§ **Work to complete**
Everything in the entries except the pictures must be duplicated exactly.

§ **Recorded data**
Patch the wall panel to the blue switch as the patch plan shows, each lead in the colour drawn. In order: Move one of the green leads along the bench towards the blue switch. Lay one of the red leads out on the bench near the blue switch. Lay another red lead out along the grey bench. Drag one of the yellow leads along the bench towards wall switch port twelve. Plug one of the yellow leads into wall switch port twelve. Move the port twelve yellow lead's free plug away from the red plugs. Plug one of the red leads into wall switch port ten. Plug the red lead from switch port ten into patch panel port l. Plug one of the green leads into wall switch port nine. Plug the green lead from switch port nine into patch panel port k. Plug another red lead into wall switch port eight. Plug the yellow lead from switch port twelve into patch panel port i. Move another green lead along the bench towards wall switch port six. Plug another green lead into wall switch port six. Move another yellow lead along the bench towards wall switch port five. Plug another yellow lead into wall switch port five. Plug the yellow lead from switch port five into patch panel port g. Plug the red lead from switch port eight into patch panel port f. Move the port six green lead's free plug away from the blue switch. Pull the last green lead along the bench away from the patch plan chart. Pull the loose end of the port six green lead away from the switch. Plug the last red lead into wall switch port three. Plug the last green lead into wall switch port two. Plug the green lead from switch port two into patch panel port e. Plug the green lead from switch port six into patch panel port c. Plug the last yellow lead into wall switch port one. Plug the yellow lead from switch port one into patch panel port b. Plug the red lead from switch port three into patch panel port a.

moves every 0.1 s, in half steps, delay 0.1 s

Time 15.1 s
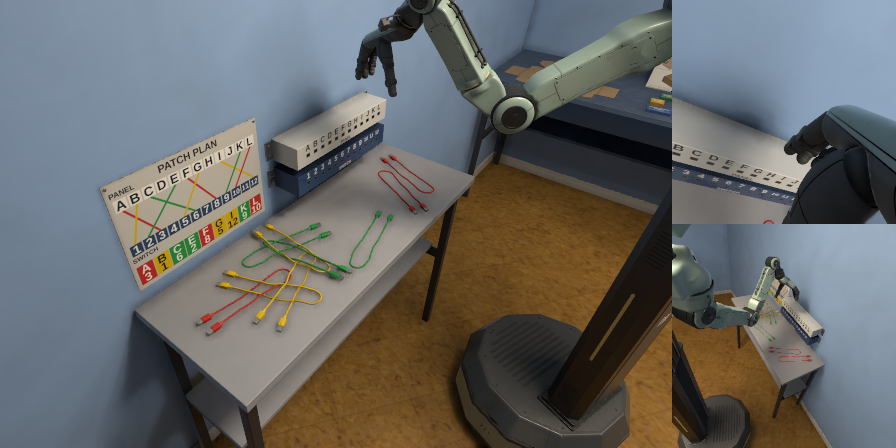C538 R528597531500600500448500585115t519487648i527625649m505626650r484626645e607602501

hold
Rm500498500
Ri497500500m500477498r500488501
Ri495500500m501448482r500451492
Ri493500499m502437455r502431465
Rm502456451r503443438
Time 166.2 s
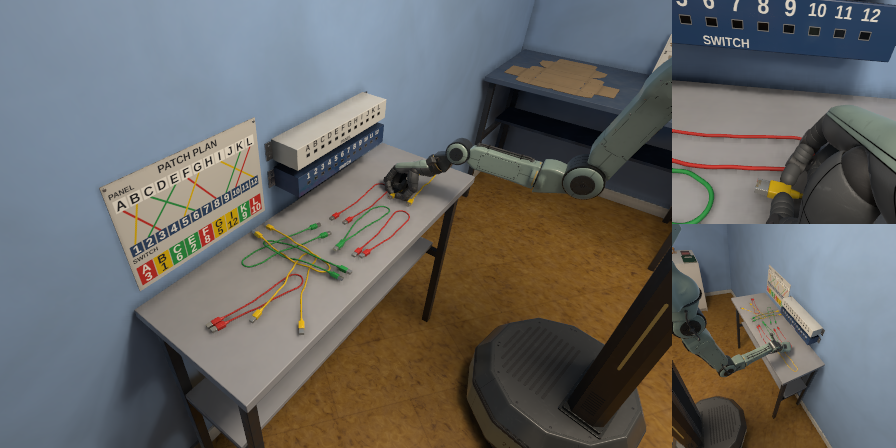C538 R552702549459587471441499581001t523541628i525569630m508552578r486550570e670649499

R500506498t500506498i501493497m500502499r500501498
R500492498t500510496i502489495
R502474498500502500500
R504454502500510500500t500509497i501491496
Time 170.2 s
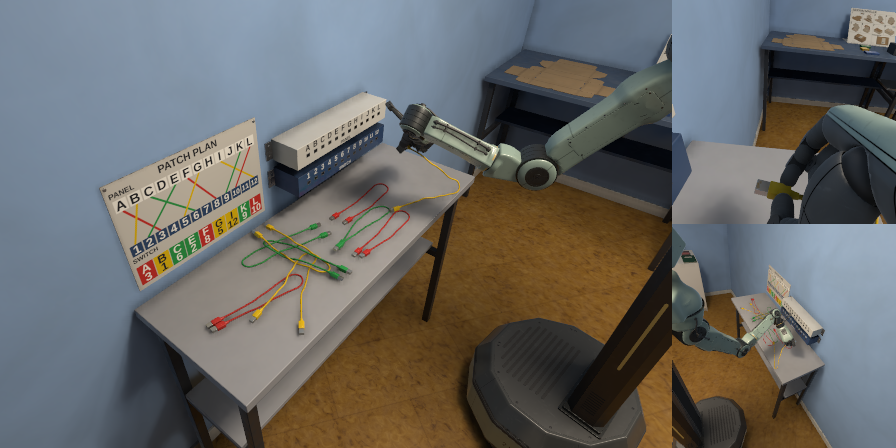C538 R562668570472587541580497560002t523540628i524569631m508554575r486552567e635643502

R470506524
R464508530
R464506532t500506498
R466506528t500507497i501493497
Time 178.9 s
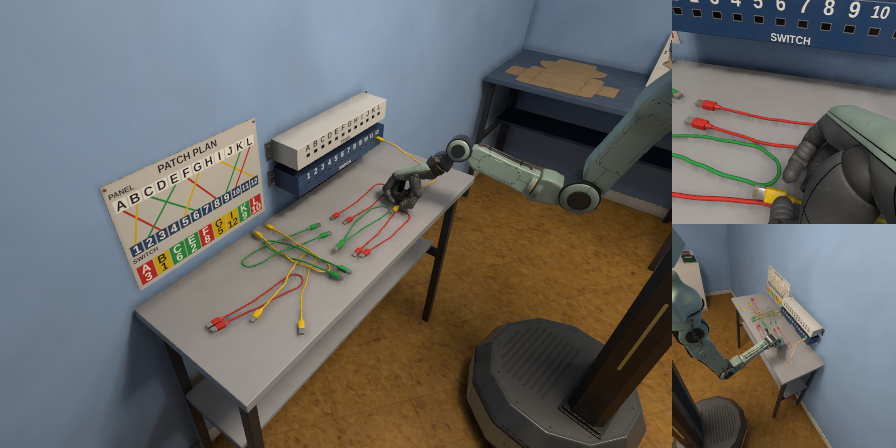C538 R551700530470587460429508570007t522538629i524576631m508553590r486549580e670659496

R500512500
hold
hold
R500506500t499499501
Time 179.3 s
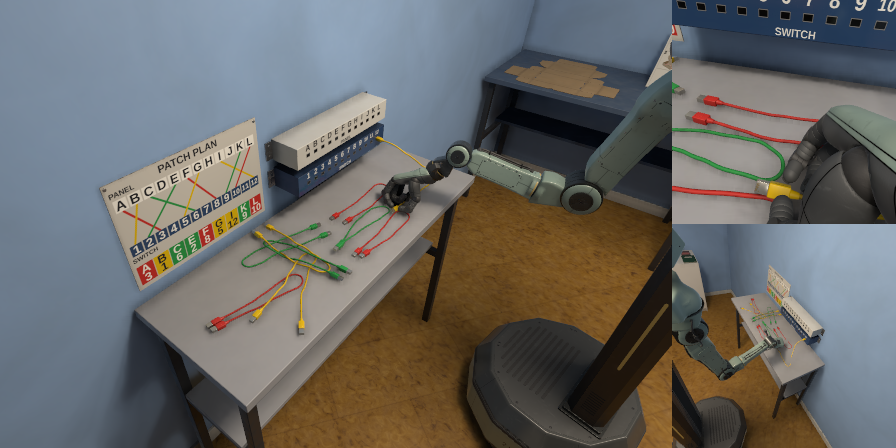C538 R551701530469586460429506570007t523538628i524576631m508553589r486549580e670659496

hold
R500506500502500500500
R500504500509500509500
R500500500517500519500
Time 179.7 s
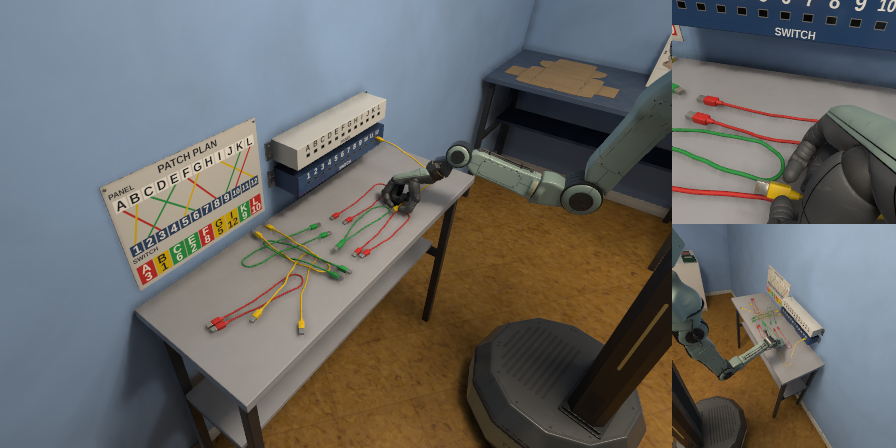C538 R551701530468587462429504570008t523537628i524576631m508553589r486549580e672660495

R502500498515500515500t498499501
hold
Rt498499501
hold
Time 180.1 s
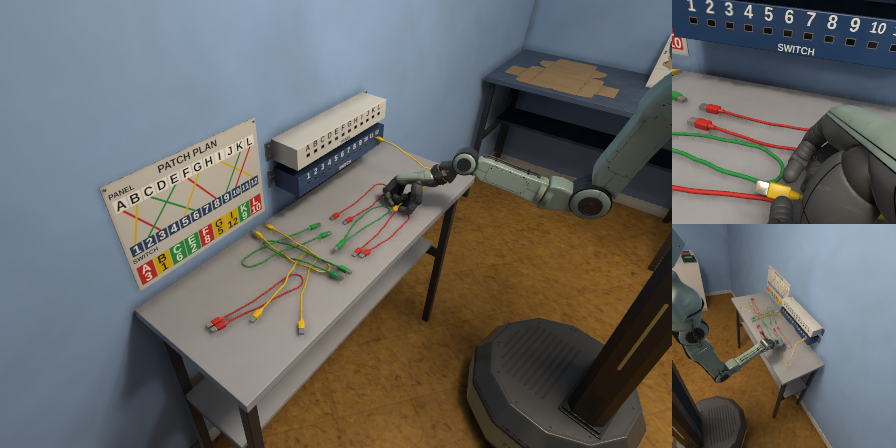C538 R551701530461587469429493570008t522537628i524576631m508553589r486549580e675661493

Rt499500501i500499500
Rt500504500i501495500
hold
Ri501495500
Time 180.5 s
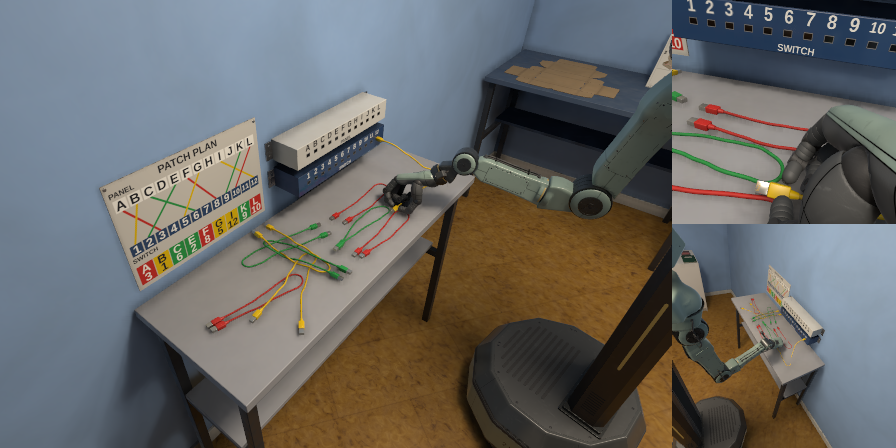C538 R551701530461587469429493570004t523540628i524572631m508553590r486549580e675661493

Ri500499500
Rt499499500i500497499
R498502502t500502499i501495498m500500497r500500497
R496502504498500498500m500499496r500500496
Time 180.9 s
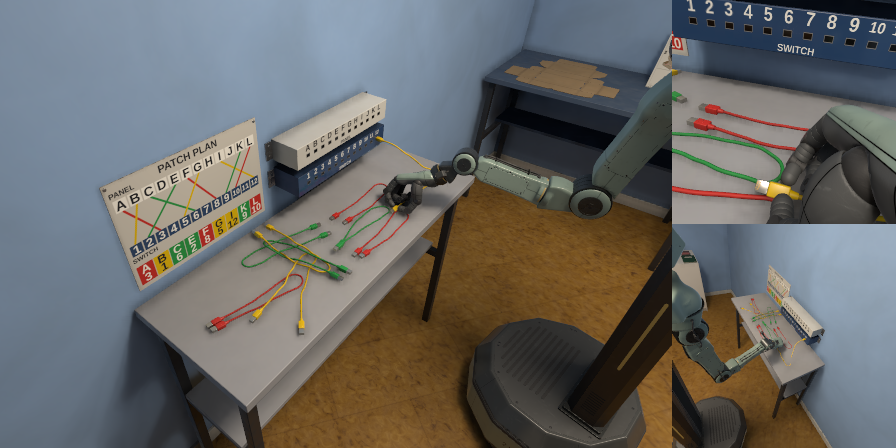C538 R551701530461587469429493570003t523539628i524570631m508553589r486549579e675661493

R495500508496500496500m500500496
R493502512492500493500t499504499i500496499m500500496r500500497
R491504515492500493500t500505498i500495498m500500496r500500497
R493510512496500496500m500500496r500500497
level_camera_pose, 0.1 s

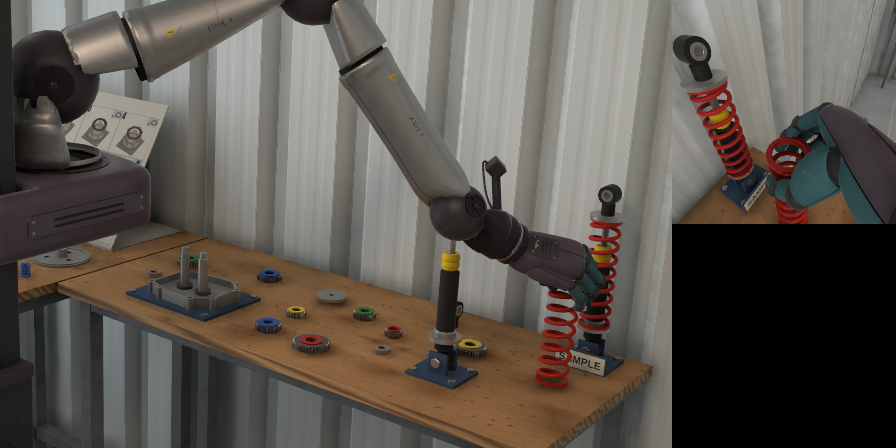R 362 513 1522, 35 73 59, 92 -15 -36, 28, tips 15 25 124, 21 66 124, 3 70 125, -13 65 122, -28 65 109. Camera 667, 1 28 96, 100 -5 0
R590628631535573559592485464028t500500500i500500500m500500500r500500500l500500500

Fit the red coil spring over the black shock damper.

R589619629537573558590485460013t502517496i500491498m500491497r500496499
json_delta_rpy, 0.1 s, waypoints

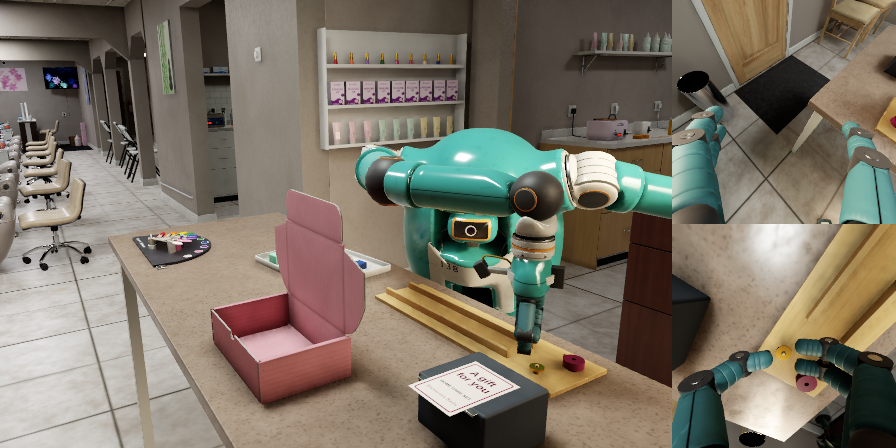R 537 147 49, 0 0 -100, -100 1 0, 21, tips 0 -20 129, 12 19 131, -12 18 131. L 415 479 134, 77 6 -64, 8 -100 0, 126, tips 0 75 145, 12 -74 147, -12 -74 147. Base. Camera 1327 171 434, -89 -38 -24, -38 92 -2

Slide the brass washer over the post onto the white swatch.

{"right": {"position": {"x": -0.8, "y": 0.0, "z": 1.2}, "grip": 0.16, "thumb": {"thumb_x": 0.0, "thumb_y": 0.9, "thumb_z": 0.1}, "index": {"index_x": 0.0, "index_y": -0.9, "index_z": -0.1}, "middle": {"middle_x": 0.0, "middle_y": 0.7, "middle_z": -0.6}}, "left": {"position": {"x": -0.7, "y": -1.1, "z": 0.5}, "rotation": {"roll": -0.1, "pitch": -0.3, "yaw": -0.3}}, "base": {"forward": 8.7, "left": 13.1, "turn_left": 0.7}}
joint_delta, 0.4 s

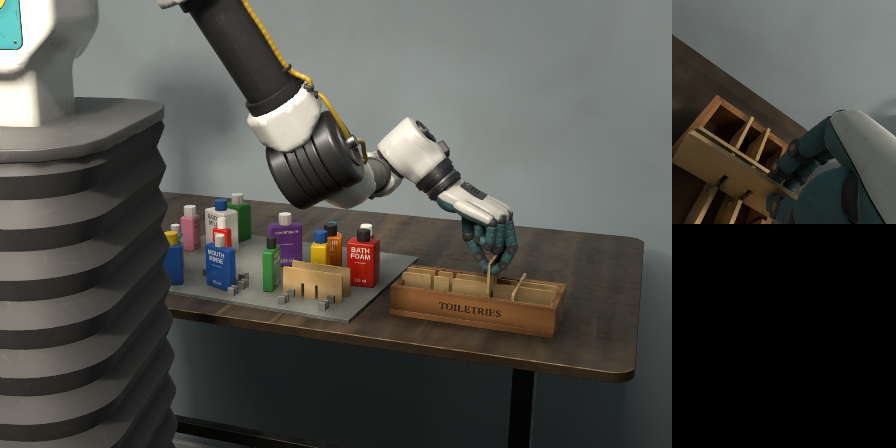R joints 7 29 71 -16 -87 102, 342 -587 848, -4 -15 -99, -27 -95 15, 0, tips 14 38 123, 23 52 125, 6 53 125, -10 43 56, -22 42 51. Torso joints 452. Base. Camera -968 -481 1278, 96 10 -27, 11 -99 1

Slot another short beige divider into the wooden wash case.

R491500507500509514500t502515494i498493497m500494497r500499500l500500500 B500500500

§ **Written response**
Patch the wall panel to the blue switch as the patch plan shows, each lead in the colour drawn. In order: Move one of the green leads along the bench towards the blue switch. Lay one of the red leads out on the bench near the blue switch. Lay another red lead out along the grey bench. Drag one of the yellow leads along the bench towards wall switch port twelve. Plug one of the yellow leads into wall switch port twelve. Move the port twelve yellow lead's free plug away from the red plugs. Plug one of the red leads into wall switch port ten. Plug the red lead from switch port ten into patch panel port l. Plug one of the green leads into wall switch port nine. Plug the green lead from switch port nine into patch panel port k. Plug another red lead into wall switch port eight. Plug the yellow lead from switch port twelve into patch panel port i. Move another green lead along the bench towards wall switch port six. Plug another green lead into wall switch port six. Move another yellow lead along the bench towards wall switch port five. Plug another yellow lead into wall switch port five. Plug the yellow lead from switch port five into patch panel port g. Plug the red lead from switch port eight into patch panel port f. Move the port six green lead's free plug away from the blue switch. Pull the last green lead along the bench away from the patch plan chart. Pull the loose end of the port six green lead away from the switch. Plug the last red lead into wall switch port three. Plug the last green lead into wall switch port two. Plug the green lead from switch port two into patch panel port e. Plug the green lead from switch port six into patch panel port c. Plug the last yellow lead into wall switch port one. Plug the yellow lead from switch port one into patch panel port b. Plug the red lead from switch port three into patch panel port a.

moves every 0.1 s, in half steps, delay 0.1 s

Time 15.1 s
C538 R528597531500600500448500585115t519487648i527625649m505626650r484626645e607602501

hold
Rm500498500
Ri497500500m500477498r500488501
Ri495500500m501448482r500451492
Ri493500499m502437455r502431465
Rm502456451r503443438
Time 166.2 s
C538 R552702549459587471441499581001t523541628i525569630m508552578r486550570e670649499

R500506498t500506498i501493497m500502499r500501498
R500492498t500510496i502489495
R502474498500502500500
R504454502500510500500t500509497i501491496
Time 170.2 s
C538 R562668570472587541580497560002t523540628i524569631m508554575r486552567e635643502

R470506524
R464508530
R464506532t500506498
R466506528t500507497i501493497
Time 178.9 s
C538 R551700530470587460429508570007t522538629i524576631m508553590r486549580e670659496

R500512500
hold
hold
R500506500t499499501
Time 179.3 s
C538 R551701530469586460429506570007t523538628i524576631m508553589r486549580e670659496

hold
R500506500502500500500
R500504500509500509500
R500500500517500519500
Time 179.7 s
C538 R551701530468587462429504570008t523537628i524576631m508553589r486549580e672660495

R502500498515500515500t498499501
hold
Rt498499501
hold
Time 180.1 s
C538 R551701530461587469429493570008t522537628i524576631m508553589r486549580e675661493

Rt499500501i500499500
Rt500504500i501495500
hold
Ri501495500
Time 180.5 s
C538 R551701530461587469429493570004t523540628i524572631m508553590r486549580e675661493

Ri500499500
Rt499499500i500497499
R498502502t500502499i501495498m500500497r500500497
R496502504498500498500m500499496r500500496
Time 180.9 s
C538 R551701530461587469429493570003t523539628i524570631m508553589r486549579e675661493

R495500508496500496500m500500496
R493502512492500493500t499504499i500496499m500500496r500500497
R491504515492500493500t500505498i500495498m500500496r500500497
R493510512496500496500m500500496r500500497
level_camera_pose, 0.1 s

R 362 513 1522, 35 73 59, 92 -15 -36, 28, tips 15 25 124, 21 66 124, 3 70 125, -13 65 122, -28 65 109. Camera 667, 1 28 96, 100 -5 0
R590628631535573559592485464028t500500500i500500500m500500500r500500500l500500500

Fit the red coil spring over the black shock damper.

R589619629537573558590485460013t502517496i500491498m500491497r500496499
json_delta_rpy, 0.1 s, waypoints

R 537 147 49, 0 0 -100, -100 1 0, 21, tips 0 -20 129, 12 19 131, -12 18 131. L 415 479 134, 77 6 -64, 8 -100 0, 126, tips 0 75 145, 12 -74 147, -12 -74 147. Base. Camera 1327 171 434, -89 -38 -24, -38 92 -2

Slide the brass washer over the post onto the white swatch.

{"right": {"position": {"x": -0.8, "y": 0.0, "z": 1.2}, "grip": 0.16, "thumb": {"thumb_x": 0.0, "thumb_y": 0.9, "thumb_z": 0.1}, "index": {"index_x": 0.0, "index_y": -0.9, "index_z": -0.1}, "middle": {"middle_x": 0.0, "middle_y": 0.7, "middle_z": -0.6}}, "left": {"position": {"x": -0.7, "y": -1.1, "z": 0.5}, "rotation": {"roll": -0.1, "pitch": -0.3, "yaw": -0.3}}, "base": {"forward": 8.7, "left": 13.1, "turn_left": 0.7}}
joint_delta, 0.4 s

R joints 7 29 71 -16 -87 102, 342 -587 848, -4 -15 -99, -27 -95 15, 0, tips 14 38 123, 23 52 125, 6 53 125, -10 43 56, -22 42 51. Torso joints 452. Base. Camera -968 -481 1278, 96 10 -27, 11 -99 1

Slot another short beige divider into the wooden wash case.

R491500507500509514500t502515494i498493497m500494497r500499500l500500500 B500500500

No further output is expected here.